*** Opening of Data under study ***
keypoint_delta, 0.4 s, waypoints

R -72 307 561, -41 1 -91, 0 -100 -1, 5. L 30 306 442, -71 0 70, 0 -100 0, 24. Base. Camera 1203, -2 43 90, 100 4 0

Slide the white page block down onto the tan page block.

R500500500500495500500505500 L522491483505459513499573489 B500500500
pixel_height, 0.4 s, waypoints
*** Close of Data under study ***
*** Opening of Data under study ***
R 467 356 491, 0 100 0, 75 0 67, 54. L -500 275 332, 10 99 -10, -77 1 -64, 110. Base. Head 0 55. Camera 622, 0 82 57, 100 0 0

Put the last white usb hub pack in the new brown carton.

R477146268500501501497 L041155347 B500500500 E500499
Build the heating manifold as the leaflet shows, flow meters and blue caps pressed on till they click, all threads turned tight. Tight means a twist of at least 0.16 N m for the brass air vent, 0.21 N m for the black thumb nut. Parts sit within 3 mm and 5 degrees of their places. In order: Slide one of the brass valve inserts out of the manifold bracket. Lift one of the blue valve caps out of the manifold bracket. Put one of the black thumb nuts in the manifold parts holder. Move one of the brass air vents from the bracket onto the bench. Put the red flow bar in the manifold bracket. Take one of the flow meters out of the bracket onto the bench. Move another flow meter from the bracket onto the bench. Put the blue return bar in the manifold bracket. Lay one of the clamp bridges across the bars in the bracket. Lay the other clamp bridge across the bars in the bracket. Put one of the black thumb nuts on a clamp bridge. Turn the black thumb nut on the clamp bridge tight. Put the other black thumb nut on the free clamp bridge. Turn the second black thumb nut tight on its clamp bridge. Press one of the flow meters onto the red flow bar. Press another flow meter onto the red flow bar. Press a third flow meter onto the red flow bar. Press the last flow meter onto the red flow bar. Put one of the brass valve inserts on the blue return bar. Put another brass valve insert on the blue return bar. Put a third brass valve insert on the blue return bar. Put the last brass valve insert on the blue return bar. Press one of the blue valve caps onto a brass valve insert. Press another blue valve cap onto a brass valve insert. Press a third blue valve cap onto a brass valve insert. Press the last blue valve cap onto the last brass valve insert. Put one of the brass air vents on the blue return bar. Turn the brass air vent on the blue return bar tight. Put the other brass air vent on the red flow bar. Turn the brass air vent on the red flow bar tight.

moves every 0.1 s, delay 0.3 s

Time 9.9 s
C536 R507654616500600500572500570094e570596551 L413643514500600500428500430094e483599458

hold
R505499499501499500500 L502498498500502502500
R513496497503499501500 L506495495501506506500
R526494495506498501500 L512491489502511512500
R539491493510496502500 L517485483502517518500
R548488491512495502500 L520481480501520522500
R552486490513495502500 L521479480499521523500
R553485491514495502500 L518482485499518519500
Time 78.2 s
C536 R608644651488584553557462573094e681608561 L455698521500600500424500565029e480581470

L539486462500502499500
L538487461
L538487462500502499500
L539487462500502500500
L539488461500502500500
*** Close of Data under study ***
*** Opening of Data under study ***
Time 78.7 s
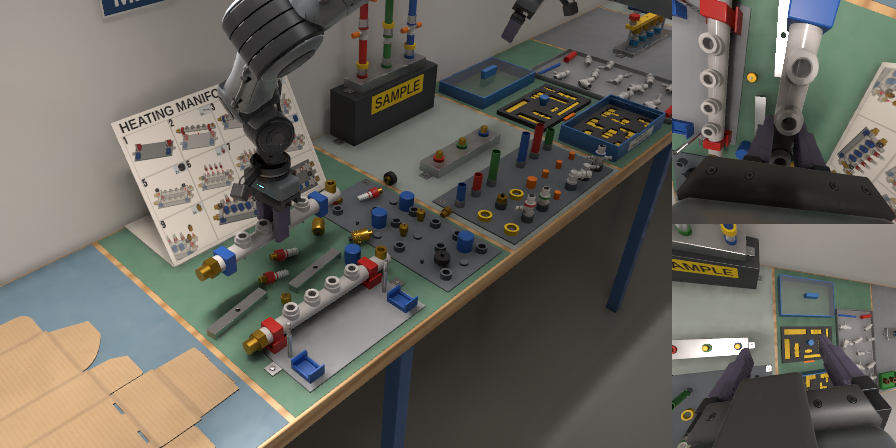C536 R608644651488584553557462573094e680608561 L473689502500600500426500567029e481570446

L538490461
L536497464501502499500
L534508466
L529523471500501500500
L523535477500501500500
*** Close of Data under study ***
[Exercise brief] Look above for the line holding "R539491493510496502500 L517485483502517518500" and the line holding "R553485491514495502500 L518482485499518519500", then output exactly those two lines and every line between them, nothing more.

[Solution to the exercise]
R539491493510496502500 L517485483502517518500
R548488491512495502500 L520481480501520522500
R552486490513495502500 L521479480499521523500
R553485491514495502500 L518482485499518519500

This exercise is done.